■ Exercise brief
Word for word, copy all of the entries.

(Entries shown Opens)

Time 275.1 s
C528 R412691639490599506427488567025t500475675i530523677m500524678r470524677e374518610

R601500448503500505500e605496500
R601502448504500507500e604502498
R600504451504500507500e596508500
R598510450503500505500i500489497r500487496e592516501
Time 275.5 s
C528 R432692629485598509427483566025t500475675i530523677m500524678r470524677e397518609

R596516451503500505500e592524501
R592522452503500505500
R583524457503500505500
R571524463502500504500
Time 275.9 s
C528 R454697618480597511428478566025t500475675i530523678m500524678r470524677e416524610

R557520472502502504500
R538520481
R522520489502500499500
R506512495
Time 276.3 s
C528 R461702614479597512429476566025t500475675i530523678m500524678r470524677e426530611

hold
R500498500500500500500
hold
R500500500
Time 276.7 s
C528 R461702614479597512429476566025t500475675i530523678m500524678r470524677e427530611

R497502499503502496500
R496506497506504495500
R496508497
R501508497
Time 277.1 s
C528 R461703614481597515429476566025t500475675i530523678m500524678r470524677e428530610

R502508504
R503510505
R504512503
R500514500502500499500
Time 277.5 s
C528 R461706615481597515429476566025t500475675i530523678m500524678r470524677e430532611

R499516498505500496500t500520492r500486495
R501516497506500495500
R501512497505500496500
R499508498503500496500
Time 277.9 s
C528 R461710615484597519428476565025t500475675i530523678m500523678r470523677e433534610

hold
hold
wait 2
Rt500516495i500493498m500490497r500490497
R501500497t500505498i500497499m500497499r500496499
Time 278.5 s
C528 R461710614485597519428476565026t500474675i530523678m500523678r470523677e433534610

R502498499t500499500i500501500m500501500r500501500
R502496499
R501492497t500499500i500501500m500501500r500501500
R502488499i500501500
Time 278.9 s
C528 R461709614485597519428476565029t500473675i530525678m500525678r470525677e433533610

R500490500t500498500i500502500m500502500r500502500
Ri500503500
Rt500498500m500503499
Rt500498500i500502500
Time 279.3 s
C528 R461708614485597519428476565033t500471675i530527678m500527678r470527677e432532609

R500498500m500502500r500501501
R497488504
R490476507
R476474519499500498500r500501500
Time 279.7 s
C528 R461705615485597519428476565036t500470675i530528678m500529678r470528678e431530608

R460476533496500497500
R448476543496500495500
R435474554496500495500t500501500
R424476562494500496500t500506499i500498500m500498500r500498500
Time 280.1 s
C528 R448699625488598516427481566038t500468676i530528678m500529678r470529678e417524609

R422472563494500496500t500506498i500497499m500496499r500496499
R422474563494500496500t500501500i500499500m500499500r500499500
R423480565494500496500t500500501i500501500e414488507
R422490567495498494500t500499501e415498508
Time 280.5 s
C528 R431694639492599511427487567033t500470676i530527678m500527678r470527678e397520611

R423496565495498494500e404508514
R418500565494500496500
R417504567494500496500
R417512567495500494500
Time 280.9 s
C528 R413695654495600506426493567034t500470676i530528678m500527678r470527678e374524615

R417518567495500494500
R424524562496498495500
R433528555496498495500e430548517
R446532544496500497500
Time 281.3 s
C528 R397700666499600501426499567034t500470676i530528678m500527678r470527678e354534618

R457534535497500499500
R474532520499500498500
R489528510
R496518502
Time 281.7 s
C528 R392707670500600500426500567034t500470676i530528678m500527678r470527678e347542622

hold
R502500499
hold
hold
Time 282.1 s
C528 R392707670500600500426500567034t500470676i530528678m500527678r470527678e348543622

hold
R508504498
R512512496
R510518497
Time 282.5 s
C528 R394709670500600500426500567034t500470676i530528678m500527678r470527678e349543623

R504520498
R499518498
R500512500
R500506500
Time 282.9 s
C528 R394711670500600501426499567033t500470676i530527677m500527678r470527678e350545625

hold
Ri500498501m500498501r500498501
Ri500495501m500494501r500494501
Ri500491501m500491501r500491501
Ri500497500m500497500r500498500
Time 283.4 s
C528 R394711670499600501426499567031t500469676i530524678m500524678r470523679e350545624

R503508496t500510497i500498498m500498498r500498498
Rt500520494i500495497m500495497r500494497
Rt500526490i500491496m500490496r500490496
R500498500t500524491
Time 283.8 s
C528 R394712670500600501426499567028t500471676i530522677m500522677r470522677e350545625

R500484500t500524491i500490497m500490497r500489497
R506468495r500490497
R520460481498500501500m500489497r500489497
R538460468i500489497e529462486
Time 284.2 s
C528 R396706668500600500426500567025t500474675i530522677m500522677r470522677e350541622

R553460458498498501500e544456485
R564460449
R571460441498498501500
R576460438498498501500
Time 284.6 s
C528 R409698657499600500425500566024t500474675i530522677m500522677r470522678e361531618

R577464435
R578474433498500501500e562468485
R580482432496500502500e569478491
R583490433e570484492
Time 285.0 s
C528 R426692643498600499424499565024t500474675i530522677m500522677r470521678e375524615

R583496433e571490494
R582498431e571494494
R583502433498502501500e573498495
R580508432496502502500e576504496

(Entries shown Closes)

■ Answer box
Time 275.1 s
C528 R412691639490599506427488567025t500475675i530523677m500524678r470524677e374518610

R601500448503500505500e605496500
R601502448504500507500e604502498
R600504451504500507500e596508500
R598510450503500505500i500489497r500487496e592516501
Time 275.5 s
C528 R432692629485598509427483566025t500475675i530523677m500524678r470524677e397518609

R596516451503500505500e592524501
R592522452503500505500
R583524457503500505500
R571524463502500504500
Time 275.9 s
C528 R454697618480597511428478566025t500475675i530523678m500524678r470524677e416524610

R557520472502502504500
R538520481
R522520489502500499500
R506512495
Time 276.3 s
C528 R461702614479597512429476566025t500475675i530523678m500524678r470524677e426530611

hold
R500498500500500500500
hold
R500500500
Time 276.7 s
C528 R461702614479597512429476566025t500475675i530523678m500524678r470524677e427530611

R497502499503502496500
R496506497506504495500
R496508497
R501508497
Time 277.1 s
C528 R461703614481597515429476566025t500475675i530523678m500524678r470524677e428530610

R502508504
R503510505
R504512503
R500514500502500499500
Time 277.5 s
C528 R461706615481597515429476566025t500475675i530523678m500524678r470524677e430532611

R499516498505500496500t500520492r500486495
R501516497506500495500
R501512497505500496500
R499508498503500496500
Time 277.9 s
C528 R461710615484597519428476565025t500475675i530523678m500523678r470523677e433534610

hold
hold
wait 2
Rt500516495i500493498m500490497r500490497
R501500497t500505498i500497499m500497499r500496499
Time 278.5 s
C528 R461710614485597519428476565026t500474675i530523678m500523678r470523677e433534610

R502498499t500499500i500501500m500501500r500501500
R502496499
R501492497t500499500i500501500m500501500r500501500
R502488499i500501500
Time 278.9 s
C528 R461709614485597519428476565029t500473675i530525678m500525678r470525677e433533610

R500490500t500498500i500502500m500502500r500502500
Ri500503500
Rt500498500m500503499
Rt500498500i500502500
Time 279.3 s
C528 R461708614485597519428476565033t500471675i530527678m500527678r470527677e432532609

R500498500m500502500r500501501
R497488504
R490476507
R476474519499500498500r500501500
Time 279.7 s
C528 R461705615485597519428476565036t500470675i530528678m500529678r470528678e431530608

R460476533496500497500
R448476543496500495500
R435474554496500495500t500501500
R424476562494500496500t500506499i500498500m500498500r500498500
Time 280.1 s
C528 R448699625488598516427481566038t500468676i530528678m500529678r470529678e417524609

R422472563494500496500t500506498i500497499m500496499r500496499
R422474563494500496500t500501500i500499500m500499500r500499500
R423480565494500496500t500500501i500501500e414488507
R422490567495498494500t500499501e415498508
Time 280.5 s
C528 R431694639492599511427487567033t500470676i530527678m500527678r470527678e397520611

R423496565495498494500e404508514
R418500565494500496500
R417504567494500496500
R417512567495500494500
Time 280.9 s
C528 R413695654495600506426493567034t500470676i530528678m500527678r470527678e374524615

R417518567495500494500
R424524562496498495500
R433528555496498495500e430548517
R446532544496500497500
Time 281.3 s
C528 R397700666499600501426499567034t500470676i530528678m500527678r470527678e354534618

R457534535497500499500
R474532520499500498500
R489528510
R496518502
Time 281.7 s
C528 R392707670500600500426500567034t500470676i530528678m500527678r470527678e347542622

hold
R502500499
hold
hold
Time 282.1 s
C528 R392707670500600500426500567034t500470676i530528678m500527678r470527678e348543622

hold
R508504498
R512512496
R510518497
Time 282.5 s
C528 R394709670500600500426500567034t500470676i530528678m500527678r470527678e349543623

R504520498
R499518498
R500512500
R500506500
Time 282.9 s
C528 R394711670500600501426499567033t500470676i530527677m500527678r470527678e350545625

hold
Ri500498501m500498501r500498501
Ri500495501m500494501r500494501
Ri500491501m500491501r500491501
Ri500497500m500497500r500498500
Time 283.4 s
C528 R394711670499600501426499567031t500469676i530524678m500524678r470523679e350545624

R503508496t500510497i500498498m500498498r500498498
Rt500520494i500495497m500495497r500494497
Rt500526490i500491496m500490496r500490496
R500498500t500524491
Time 283.8 s
C528 R394712670500600501426499567028t500471676i530522677m500522677r470522677e350545625

R500484500t500524491i500490497m500490497r500489497
R506468495r500490497
R520460481498500501500m500489497r500489497
R538460468i500489497e529462486
Time 284.2 s
C528 R396706668500600500426500567025t500474675i530522677m500522677r470522677e350541622

R553460458498498501500e544456485
R564460449
R571460441498498501500
R576460438498498501500
Time 284.6 s
C528 R409698657499600500425500566024t500474675i530522677m500522677r470522678e361531618

R577464435
R578474433498500501500e562468485
R580482432496500502500e569478491
R583490433e570484492
Time 285.0 s
C528 R426692643498600499424499565024t500474675i530522677m500522677r470521678e375524615

R583496433e571490494
R582498431e571494494
R583502433498502501500e573498495
R580508432496502502500e576504496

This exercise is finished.